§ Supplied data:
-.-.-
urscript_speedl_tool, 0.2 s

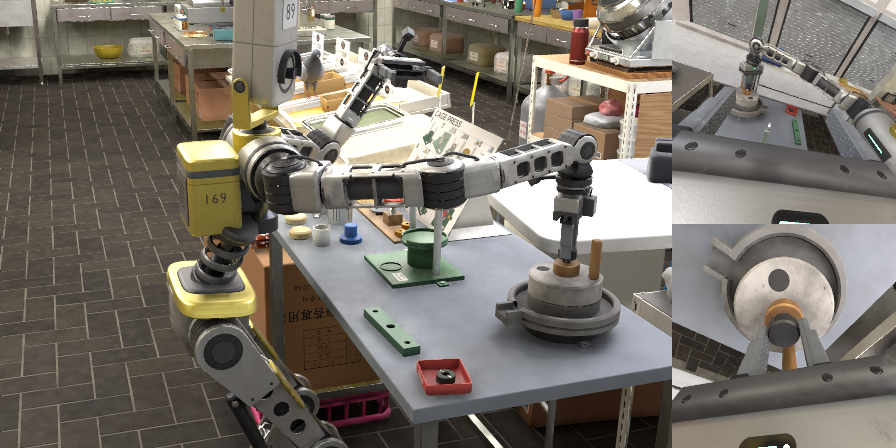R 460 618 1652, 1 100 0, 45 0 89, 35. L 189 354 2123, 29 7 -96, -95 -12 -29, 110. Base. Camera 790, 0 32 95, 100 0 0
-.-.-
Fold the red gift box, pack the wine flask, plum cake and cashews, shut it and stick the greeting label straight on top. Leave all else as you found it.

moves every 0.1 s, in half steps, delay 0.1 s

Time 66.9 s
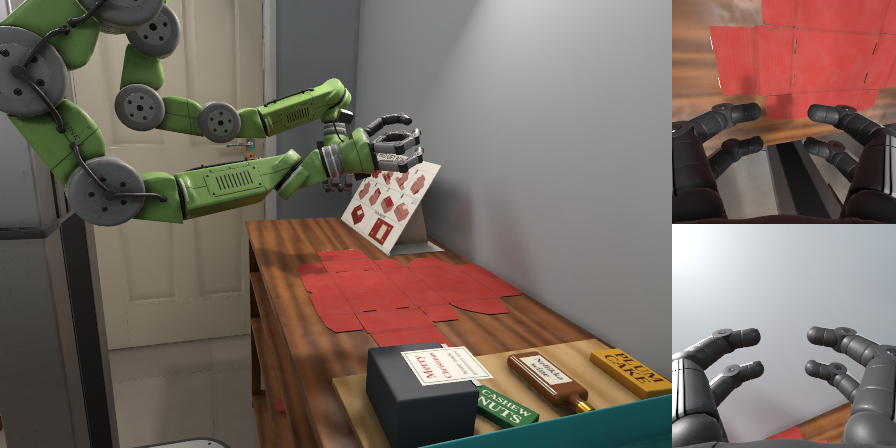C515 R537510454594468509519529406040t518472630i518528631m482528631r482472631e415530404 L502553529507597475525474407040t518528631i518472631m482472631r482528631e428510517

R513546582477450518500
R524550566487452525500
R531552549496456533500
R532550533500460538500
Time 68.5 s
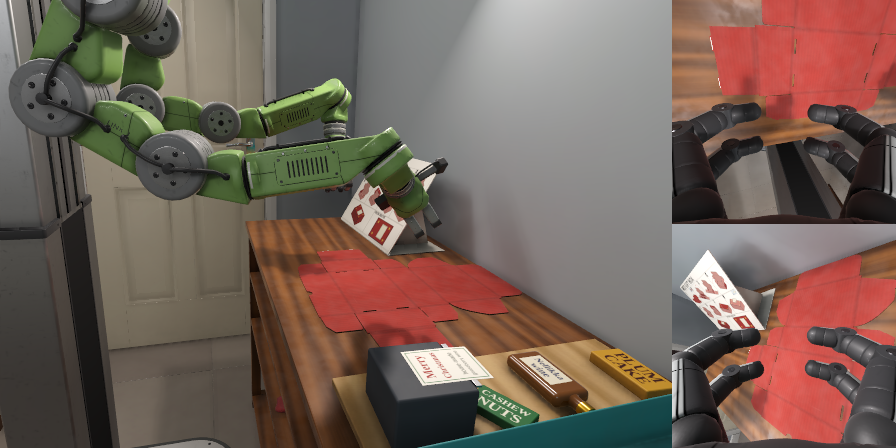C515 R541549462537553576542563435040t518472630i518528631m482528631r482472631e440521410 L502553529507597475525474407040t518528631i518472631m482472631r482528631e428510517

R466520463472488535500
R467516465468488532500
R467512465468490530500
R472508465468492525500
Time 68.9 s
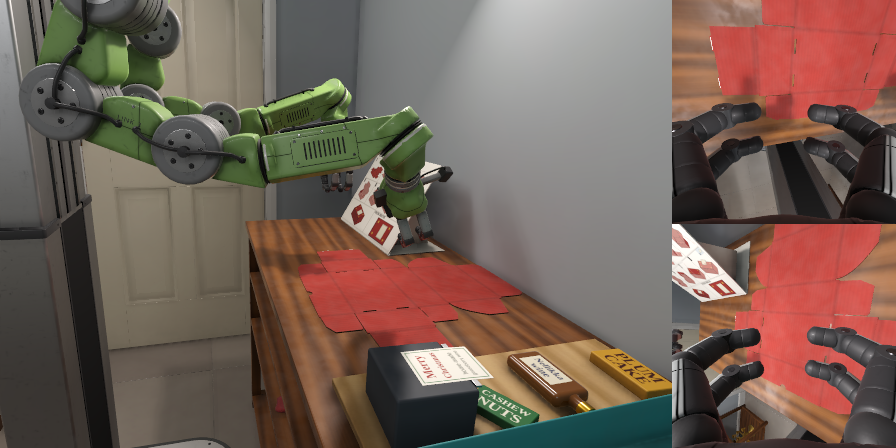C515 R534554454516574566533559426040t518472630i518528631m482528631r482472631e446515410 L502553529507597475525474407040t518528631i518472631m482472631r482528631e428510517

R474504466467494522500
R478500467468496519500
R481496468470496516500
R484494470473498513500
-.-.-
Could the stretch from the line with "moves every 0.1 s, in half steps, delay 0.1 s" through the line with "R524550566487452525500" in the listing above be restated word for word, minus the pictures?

moves every 0.1 s, in half steps, delay 0.1 s

Time 66.9 s
C515 R537510454594468509519529406040t518472630i518528631m482528631r482472631e415530404 L502553529507597475525474407040t518528631i518472631m482472631r482528631e428510517

R513546582477450518500
R524550566487452525500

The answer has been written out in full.